A luta antirracista é transversal a todas as lutas. Esta verdade esquecida ou simplesmente ignorada por aqueles que passaram a “ganhar sua vida” com essa pauta não poderia ser ocultada por muito tempo. O fogo que se acendeu nas ruas de Nova Iorque e Paris, os corpos — entendidos no registro fenomênico — que se movimentam nas passeatas que se sucedem na Austrália e as Zonas autônomas que se erguem em Seattle demonstram que aquilo mais próximo à vida das pessoas tem potencialidade de se singularizar e recolocar uma luta genérica — a luta do proletariado — que ultrapasse os limites do modo de sociabilidade capitalista [1].

Os marxistas, no geral, tão logo se apegaram à classe trabalhadora, esqueceram-se que o significado de proletariado é muito mais visceral, nunca foi determinado pela sociologia positiva, mas pela descoberta de si, pelo conhecimento diante do mundo e, portanto, pela abertura ao Ser. Ou seja, a noção de proletário nunca eliminou a formação (paideia) do indivíduo autônomo para a construção da política (politheiai).

O indivíduo como um sujeito fantasmático e incompleto, um não-idêntico perpétuo que se movimenta, é um desvio da natureza que nega a própria natureza. E aqui o elemento da incerteza existencial tem sua razão de ser; o aspecto contingencial da história, ou de nossa própria vida, é o que fundamenta a liberdade humana na construção do seu destino. Podemos ter diversos subterfúgios que nos determinem, mas nada que possa realmente nos definir. Nenhuma determinação sócio-histórica pode ser essencializada.

Daí se destaca que o proletariado não pode ser determinado apenas por uma relação objetiva, senão também subjetiva. Sabemos: a noção de proletariado não é uma identidade, mas a quebra da identidade; o proletariado não é uma particularidade senão uma posição genérica. Um Eu que é Nós, algo que no pensamento africano significa um Sou porque Somos. Pode ser qualquer um, pois formula a parte dos que não tem parte no jogo constituído.

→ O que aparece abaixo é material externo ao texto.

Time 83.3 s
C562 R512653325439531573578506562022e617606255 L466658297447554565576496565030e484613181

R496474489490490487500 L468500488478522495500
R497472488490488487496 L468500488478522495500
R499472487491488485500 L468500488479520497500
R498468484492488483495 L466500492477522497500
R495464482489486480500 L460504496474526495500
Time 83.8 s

Penso, logo sou. Este pensamento que é o que medeia a relação singular/universal denota que somente através da produção (ou reprodução) de uma trajetória de pensamento, que constitui (ou reconstitui) uma disposição subjetiva, é que se torna viável a disputa pelo sentido do universal [2]. Não se faz política, entendida ela no sentido verdadeiro da sociabilidade humana, sem pensar a igualdade geométrica das relações humanas; a universalidade entendida como algo equânime a despeito das diferenças [3].

Uma luta particular, e não particularista, é aquela, porém, que pode ultrapassar os limites da legalidade posta porque singularmente nega a universalidade do que está posto. São muitos os exemplos; bastou que Rosa Parks se voltasse contra o instituído na fria escrita da lei para que fosse recolocado o problema de sua suposta universalidade [4]. Ao mesmo tempo, é esse Eu, que se singulariza num Nós e que possibilita a abertura para um Outro, aquilo capaz de repor a posição da partilha e igualdade radicais. Dito isso, já se está de antemão apontada a persistência reacionária do identitarismo.

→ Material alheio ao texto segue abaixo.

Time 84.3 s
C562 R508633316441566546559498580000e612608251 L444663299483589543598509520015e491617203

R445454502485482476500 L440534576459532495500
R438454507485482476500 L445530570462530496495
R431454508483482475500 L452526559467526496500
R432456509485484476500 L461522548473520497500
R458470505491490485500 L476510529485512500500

A psicanálise gastou rios de tinta para apontar a ilusão subjetivamente necessária da identidade do Eu consigo para a estruturação de significado/significante. De Freud até Lacan é evidente que a identidade se põe como um precioso problema que, entretanto, sempre aparece como movimento e transformação, ou seja, é aberta e relacional.

Fanon, em seu Peles negras, máscaras brancas, evidencia que a racialização de algum indivíduo é sua redução e assassinato de sua humanidade. Reduzir alguém a identidade racializada é recusar a sua subjetividade, é torná-lo coisificado: “o que nós chamamos de estado de raça corresponde, assim o cremos, a um estado de degradação ontológica” [5].

Nesse autor, em Mbembe ou em Neuza Santos, identidade é sempre lugar de travessia, é sempre encruzilhada, é sempre possibilidade de diluição; é, finalmente, transfiguração. Isso porque não há para o indivíduo a possibilidade de ser sempre o mesmo, a não ser que seja alguém psicótico que saiba a si mesmo e tenha para si próprio toda a realidade de seu Si. O que, dada as condições de formação de nossa consciência, só pode ser uma patologia.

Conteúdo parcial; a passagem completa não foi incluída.